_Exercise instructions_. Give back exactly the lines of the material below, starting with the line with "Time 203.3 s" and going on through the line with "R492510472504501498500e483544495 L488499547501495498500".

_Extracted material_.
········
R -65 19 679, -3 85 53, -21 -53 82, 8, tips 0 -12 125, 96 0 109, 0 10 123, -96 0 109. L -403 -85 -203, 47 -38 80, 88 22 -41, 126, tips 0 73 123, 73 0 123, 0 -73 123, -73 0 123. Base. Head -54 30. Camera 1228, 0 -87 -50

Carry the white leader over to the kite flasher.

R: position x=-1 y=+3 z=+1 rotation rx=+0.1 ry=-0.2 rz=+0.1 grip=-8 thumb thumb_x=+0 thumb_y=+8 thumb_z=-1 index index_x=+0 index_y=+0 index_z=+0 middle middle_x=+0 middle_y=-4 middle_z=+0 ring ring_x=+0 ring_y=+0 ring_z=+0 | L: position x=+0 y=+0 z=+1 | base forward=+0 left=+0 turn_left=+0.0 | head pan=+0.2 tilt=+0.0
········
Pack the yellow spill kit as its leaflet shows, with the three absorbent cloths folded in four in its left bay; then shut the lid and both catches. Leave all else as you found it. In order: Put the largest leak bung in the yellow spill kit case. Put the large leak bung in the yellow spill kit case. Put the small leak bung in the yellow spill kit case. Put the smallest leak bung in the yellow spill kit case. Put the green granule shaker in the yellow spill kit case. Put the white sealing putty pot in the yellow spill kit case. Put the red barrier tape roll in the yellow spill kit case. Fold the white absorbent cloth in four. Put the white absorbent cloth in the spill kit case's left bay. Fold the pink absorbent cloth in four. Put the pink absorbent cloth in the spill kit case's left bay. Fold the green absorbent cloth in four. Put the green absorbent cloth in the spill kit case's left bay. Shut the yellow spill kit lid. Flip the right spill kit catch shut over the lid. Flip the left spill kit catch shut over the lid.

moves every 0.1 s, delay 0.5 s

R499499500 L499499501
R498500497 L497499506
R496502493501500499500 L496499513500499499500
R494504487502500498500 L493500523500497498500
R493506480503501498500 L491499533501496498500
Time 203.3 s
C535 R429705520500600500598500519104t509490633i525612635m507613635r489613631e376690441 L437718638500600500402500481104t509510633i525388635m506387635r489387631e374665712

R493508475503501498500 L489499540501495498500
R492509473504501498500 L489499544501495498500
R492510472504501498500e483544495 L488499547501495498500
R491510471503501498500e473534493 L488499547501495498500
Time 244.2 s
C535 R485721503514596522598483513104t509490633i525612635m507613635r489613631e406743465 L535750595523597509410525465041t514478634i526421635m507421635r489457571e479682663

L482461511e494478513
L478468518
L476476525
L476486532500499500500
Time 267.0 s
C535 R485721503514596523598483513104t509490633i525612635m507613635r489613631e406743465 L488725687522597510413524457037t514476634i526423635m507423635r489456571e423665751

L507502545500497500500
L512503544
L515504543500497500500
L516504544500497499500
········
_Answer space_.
Time 203.3 s
C535 R429705520500600500598500519104t509490633i525612635m507613635r489613631e376690441 L437718638500600500402500481104t509510633i525388635m506387635r489387631e374665712

R493508475503501498500 L489499540501495498500
R492509473504501498500 L489499544501495498500
R492510472504501498500e483544495 L488499547501495498500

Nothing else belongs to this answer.